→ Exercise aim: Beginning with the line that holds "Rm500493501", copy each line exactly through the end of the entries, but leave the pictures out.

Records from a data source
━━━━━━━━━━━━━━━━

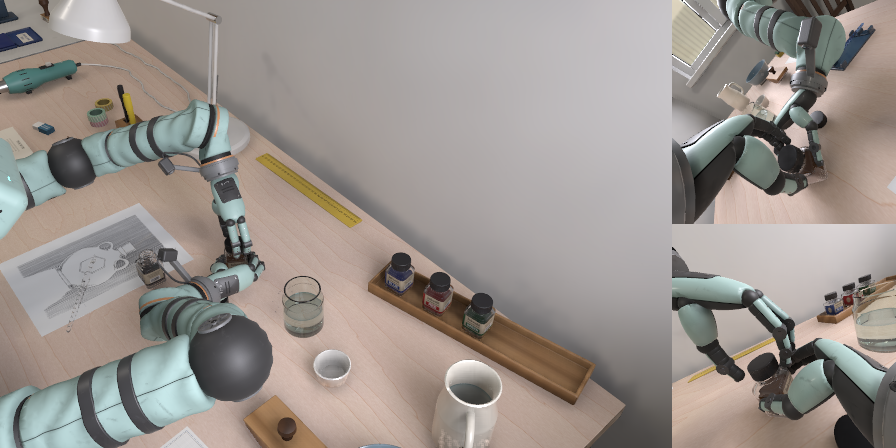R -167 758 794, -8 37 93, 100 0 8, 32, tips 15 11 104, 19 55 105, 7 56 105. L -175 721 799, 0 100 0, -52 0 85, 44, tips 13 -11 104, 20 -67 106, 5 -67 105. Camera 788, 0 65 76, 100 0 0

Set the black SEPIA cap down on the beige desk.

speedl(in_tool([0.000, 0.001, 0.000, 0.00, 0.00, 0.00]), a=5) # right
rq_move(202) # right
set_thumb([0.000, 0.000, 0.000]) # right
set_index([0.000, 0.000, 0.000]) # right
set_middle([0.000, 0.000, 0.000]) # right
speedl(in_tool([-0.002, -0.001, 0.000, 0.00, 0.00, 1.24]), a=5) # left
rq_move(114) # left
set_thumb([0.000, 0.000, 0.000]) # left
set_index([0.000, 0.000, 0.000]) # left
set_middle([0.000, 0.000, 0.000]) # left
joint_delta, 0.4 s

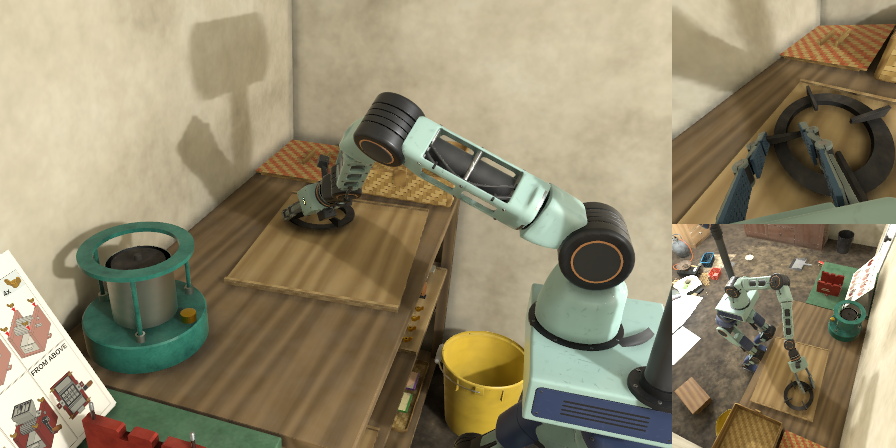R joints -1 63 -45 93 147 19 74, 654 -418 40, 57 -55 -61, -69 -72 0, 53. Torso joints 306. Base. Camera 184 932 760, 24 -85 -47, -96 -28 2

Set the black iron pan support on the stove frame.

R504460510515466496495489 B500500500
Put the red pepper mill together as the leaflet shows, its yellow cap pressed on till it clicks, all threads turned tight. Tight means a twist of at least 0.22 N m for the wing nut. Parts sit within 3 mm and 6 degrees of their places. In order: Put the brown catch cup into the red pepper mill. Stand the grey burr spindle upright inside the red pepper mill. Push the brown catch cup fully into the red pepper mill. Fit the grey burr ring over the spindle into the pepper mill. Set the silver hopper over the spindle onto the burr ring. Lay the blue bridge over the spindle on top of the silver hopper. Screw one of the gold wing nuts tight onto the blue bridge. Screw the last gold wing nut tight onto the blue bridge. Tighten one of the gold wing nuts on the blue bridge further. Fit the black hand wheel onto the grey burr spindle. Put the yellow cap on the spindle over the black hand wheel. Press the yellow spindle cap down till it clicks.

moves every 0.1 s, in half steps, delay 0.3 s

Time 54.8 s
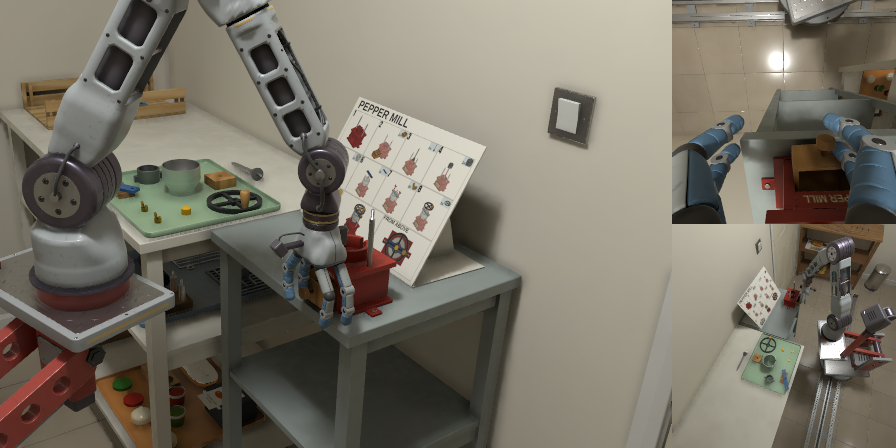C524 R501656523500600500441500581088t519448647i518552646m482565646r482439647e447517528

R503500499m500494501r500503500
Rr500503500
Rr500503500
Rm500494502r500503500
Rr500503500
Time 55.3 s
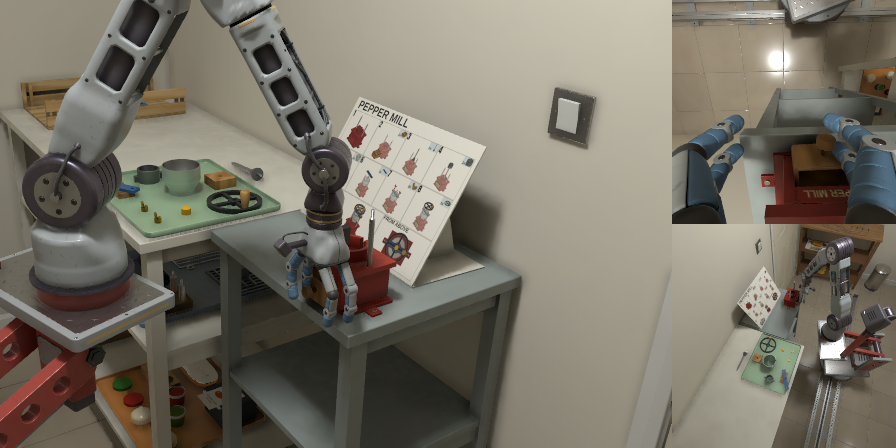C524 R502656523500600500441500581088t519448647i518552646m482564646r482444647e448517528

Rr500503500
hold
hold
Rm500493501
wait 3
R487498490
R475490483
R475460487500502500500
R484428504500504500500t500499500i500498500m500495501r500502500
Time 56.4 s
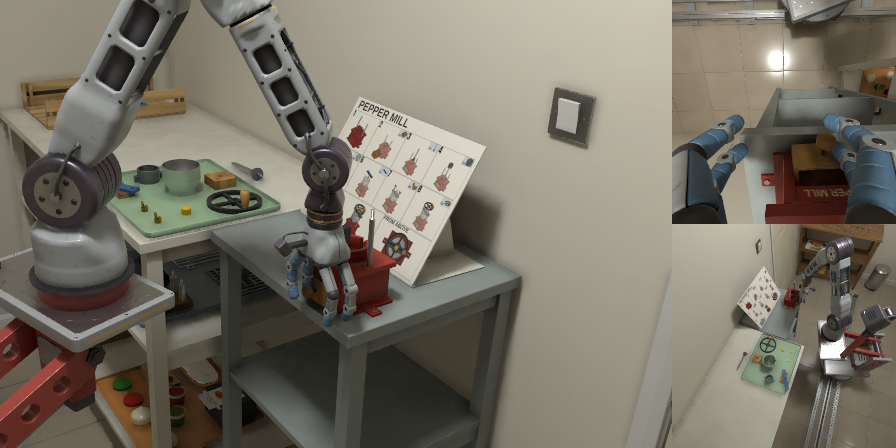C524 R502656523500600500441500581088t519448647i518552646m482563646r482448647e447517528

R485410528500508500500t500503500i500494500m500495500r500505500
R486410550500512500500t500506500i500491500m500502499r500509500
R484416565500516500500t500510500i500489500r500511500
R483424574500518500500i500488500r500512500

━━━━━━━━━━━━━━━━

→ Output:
Rm500493501
wait 3
R487498490
R475490483
R475460487500502500500
R484428504500504500500t500499500i500498500m500495501r500502500
Time 56.4 s
C524 R502656523500600500441500581088t519448647i518552646m482563646r482448647e447517528

R485410528500508500500t500503500i500494500m500495500r500505500
R486410550500512500500t500506500i500491500m500502499r500509500
R484416565500516500500t500510500i500489500r500511500
R483424574500518500500i500488500r500512500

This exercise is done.